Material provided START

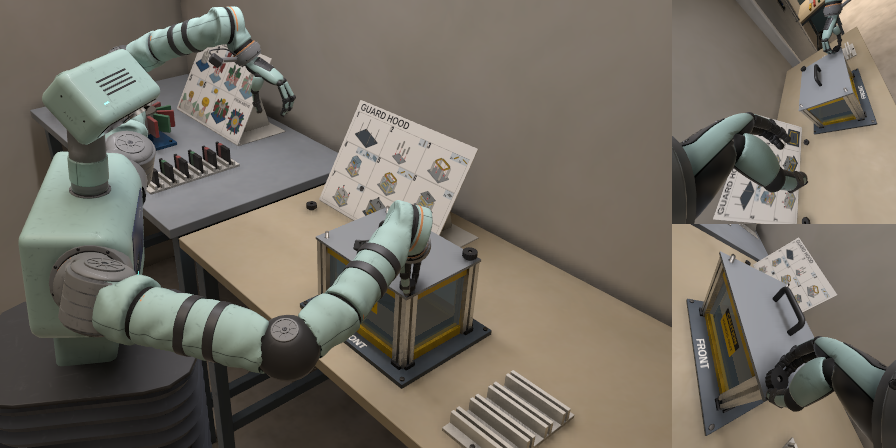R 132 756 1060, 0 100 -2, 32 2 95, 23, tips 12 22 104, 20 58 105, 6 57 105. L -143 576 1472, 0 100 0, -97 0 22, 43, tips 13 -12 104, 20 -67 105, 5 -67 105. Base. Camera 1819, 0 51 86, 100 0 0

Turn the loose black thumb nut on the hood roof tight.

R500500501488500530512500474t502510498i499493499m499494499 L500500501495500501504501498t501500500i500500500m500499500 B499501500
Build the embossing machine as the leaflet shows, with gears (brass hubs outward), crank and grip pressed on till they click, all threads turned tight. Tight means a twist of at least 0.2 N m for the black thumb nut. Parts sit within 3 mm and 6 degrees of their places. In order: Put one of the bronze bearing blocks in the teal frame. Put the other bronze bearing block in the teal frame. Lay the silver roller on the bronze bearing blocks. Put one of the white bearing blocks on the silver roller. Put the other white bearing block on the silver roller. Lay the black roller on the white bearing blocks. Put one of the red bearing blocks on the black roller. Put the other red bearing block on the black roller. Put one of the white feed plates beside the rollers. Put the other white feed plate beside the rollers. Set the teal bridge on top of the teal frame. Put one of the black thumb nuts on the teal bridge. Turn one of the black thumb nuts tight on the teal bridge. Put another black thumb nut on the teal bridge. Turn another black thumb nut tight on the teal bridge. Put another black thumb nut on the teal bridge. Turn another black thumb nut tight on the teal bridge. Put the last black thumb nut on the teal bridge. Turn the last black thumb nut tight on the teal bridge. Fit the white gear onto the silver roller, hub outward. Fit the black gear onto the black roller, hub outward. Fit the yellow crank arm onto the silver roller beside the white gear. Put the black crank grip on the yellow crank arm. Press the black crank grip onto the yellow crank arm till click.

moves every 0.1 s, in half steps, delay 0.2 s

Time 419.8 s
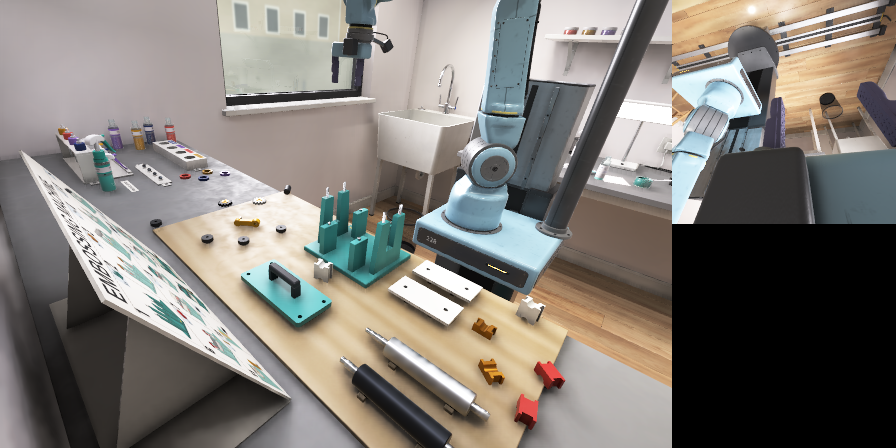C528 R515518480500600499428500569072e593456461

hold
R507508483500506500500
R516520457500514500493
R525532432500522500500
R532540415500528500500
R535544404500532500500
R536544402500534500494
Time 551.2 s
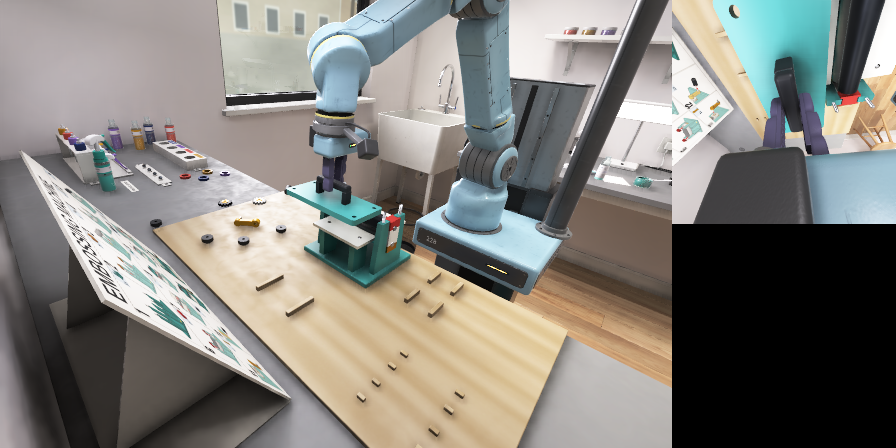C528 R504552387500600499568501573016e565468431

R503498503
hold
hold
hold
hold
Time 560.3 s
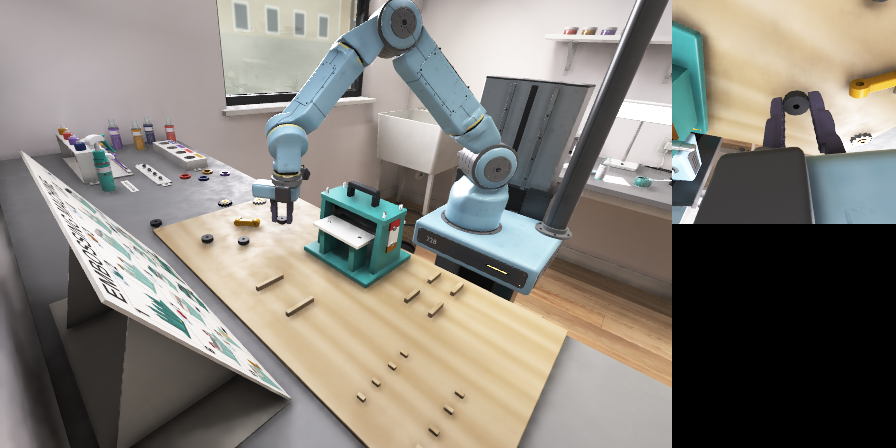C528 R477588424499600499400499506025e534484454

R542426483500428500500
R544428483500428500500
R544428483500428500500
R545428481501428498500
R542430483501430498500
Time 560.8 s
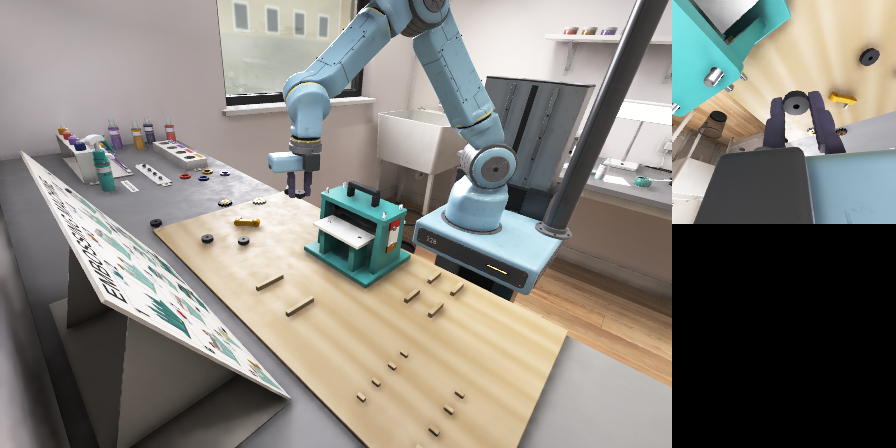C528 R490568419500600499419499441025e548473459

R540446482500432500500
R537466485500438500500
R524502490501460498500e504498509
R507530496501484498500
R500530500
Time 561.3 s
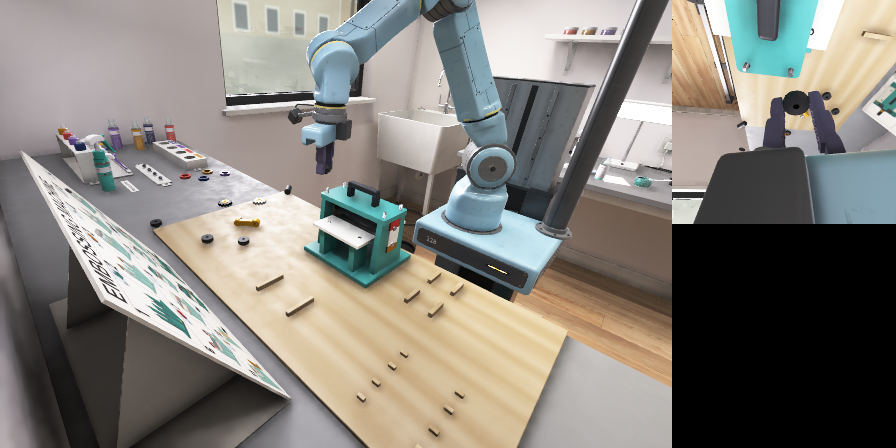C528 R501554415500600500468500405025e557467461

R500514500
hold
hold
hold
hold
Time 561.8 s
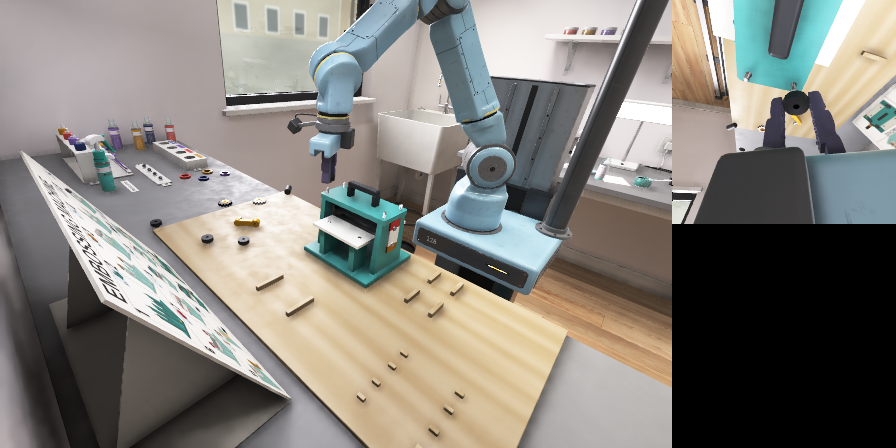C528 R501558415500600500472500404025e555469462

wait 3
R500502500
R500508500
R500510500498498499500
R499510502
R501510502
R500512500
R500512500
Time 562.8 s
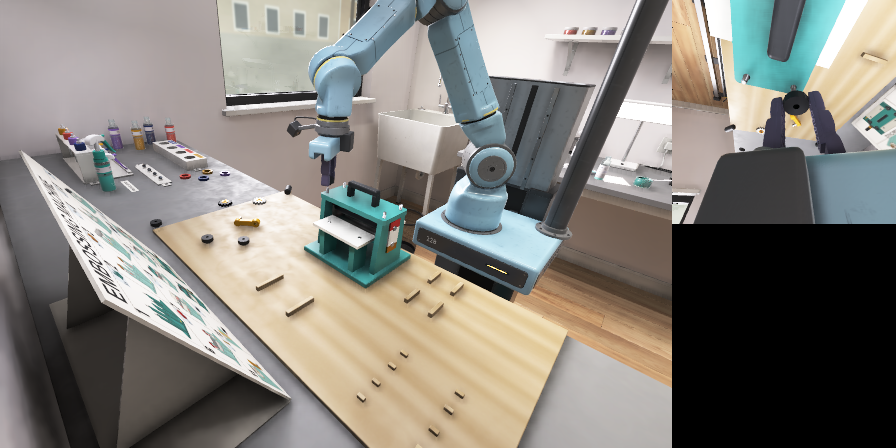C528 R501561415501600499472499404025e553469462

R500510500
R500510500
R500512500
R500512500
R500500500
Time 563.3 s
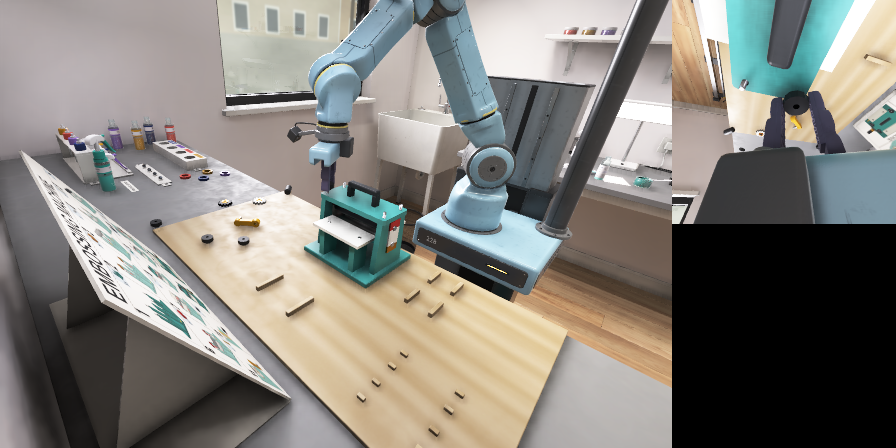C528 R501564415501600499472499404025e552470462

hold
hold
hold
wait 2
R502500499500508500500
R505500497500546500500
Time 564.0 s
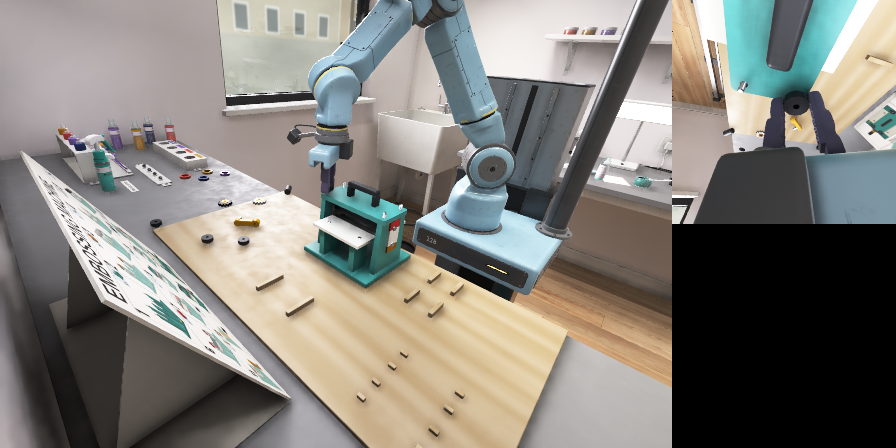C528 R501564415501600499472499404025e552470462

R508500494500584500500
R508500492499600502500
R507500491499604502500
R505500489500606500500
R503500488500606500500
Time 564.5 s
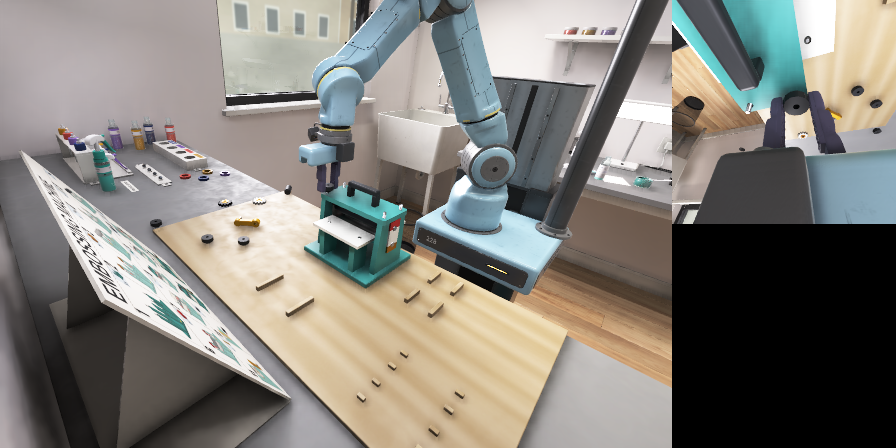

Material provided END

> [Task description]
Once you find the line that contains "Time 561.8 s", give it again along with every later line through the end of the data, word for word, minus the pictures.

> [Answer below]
Time 561.8 s
C528 R501558415500600500472500404025e555469462

wait 3
R500502500
R500508500
R500510500498498499500
R499510502
R501510502
R500512500
R500512500
Time 562.8 s
C528 R501561415501600499472499404025e553469462

R500510500
R500510500
R500512500
R500512500
R500500500
Time 563.3 s
C528 R501564415501600499472499404025e552470462

hold
hold
hold
wait 2
R502500499500508500500
R505500497500546500500
Time 564.0 s
C528 R501564415501600499472499404025e552470462

R508500494500584500500
R508500492499600502500
R507500491499604502500
R505500489500606500500
R503500488500606500500
Time 564.5 s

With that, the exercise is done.